Fingers Crossed

By
Rachel Petty
|
March 21, 2016

Cain Abernathy punched a kid while his sister was waiting for the bus, and that was how it began.

The kid had called his sister something that couldn’t possibly be true because she was only thirteen, and it made Cain snap—sharp edges jutting out at all the wrong angles. The word the kid used was only okay when Cain said it from across the kitchen table when Sarah was texting some boy with a heart beside his name. The insult always made her blush, lightheartedly offended, and slip her cell phone where Cain couldn’t see. This time, though, the word made Sarah scream.  

 The moment fractured—too-slow—and Sarah’s hands went everywhere. They covered her mouth, desperately grasped Cain’s shoulders, and finally came to rest on the kid’s disheveled cheek, an inadequate apology for what her brother had done. The expression on her face—equal parts embarrassment and accusation—unsettled Cain even more than the sight of the kid curled up on the ground.  

  “God, Cain,” she whispered. “You broke his nose.”      

 Cain imagined his own nose, smattered with freckles and too-big for his face, and decided that the kid’s wasn’t broken. It couldn’t be. He hadn’t meant to break it, only to make it a little more crooked above that stupid mouth that had called his little sister a slut.    

  Sarah didn’t look like his little sister now. There was something motherly about the way that she knelt down beside the kid whose blood splattered the warped pavement like some twisted ink-blot test. Tell me about your mother, the splatters mocked as Cain stared down at them. He imagined that their mother might have looked something like Sarah then, but he couldn’t know for sure. He had been too small to remember anything beyond a quiet lullaby and soft red hair after she was taken away from him on the day his sister was born. Cain knew better than to wonder if she would be proud of him.    

   He turned from the scene, his head too full of conflicting emotions to continue standing there in the street. Sarah called out after him, but he pretended not to hear. Cain didn’t like to think that he was a villain, but the smear of red on his knuckles told a different story. He didn’t look back.    

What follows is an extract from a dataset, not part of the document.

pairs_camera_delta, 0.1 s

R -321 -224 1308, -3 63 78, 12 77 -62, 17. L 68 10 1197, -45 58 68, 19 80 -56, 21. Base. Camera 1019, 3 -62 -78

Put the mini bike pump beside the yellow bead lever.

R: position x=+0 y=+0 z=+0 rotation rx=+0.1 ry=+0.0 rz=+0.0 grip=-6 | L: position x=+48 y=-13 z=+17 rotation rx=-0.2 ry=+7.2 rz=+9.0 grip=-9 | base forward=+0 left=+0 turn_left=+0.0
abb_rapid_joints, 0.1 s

  The next day at school, Cain went straight to the counselor’s office without meeting anyone’s eyes. The monochromatic painting that hung crookedly against the back wall was starting to make him a little sick because he had stared at it so often. The guidance counselor was a thin man who spent his weekends at the Mexican restaurant in the town over, nursing a pitcher of margaritas and then slipping out the back door with the pretty bartender, pretending that no one was able to see. Today, he wore a dark tie and a terrible combover, and that made Cain a little sick to look at, too.

   “My sin can’t be any worse than what he’s done,” Cain told himself in the space between his breaths. “Who is he to tell me to get my shit together?”      

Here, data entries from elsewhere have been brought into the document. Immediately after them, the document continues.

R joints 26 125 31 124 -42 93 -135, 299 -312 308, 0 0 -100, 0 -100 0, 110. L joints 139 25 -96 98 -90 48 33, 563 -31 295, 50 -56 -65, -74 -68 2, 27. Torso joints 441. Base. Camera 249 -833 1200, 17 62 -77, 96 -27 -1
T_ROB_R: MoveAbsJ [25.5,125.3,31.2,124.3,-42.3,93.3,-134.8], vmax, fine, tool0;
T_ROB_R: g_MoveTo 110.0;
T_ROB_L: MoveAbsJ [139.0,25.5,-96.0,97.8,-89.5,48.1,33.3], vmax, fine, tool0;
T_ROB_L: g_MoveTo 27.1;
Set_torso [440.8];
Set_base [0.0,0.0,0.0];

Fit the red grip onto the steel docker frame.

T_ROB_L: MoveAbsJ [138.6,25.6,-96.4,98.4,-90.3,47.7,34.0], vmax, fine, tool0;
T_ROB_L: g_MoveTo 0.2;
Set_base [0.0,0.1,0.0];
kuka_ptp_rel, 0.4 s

 What he told the counselor was, “I’m sorry,” in a level voice he couldn’t make sound like his own. For his apology, he was awarded three days away from school and a firm, final look of disappointment.    

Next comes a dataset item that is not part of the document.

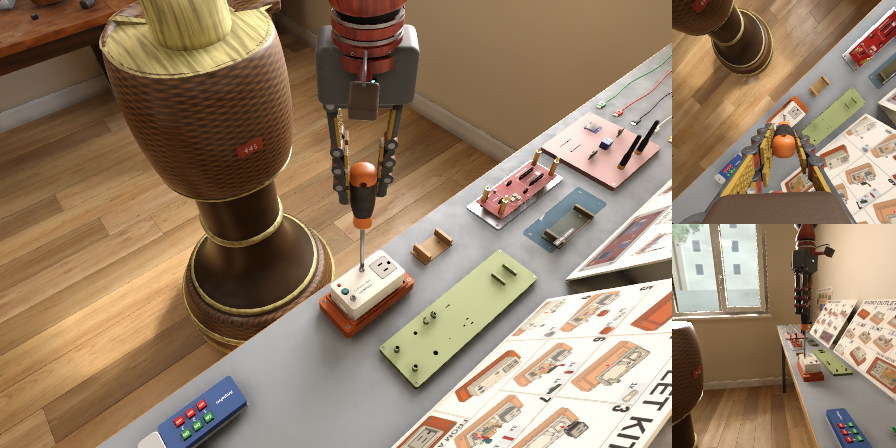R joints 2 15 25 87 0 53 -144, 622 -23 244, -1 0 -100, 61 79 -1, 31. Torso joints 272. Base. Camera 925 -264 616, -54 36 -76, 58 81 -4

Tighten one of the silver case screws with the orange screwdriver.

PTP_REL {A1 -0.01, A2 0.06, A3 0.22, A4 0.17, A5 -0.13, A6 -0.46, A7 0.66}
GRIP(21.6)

  To the kid he punched, he wanted to say, “This was never about you,” but he kept quiet and stared at his worn-out sneakers. Usually, he only knew how to make things worse.      

  “Can we talk about this?” was what Sarah said when she appeared in his bedroom doorway later that night.      

  Cain looked up from the Rubik’s Cube in his hands. He had pulled off all the red stickers and placed them in a line on his wall. He continued to twist the pieces absently because the feeling in the pit of his stomach would not let him be still. He thought about asking Sarah who the kid was, if his nose was really broken, if he had been at school that day—because none of those were things that Cain knew—but he couldn’t quite find the words.      

 “Just promise me you won’t do this again,” she pleaded, the hurt in her eyes finding the weakest spot inside him and wrenching him apart in a surprisingly different way than his guilt did.      

  “I promise,” Cain smiled. He uncrossed his fingers from behind his back, just to be sure, and that was how it ended.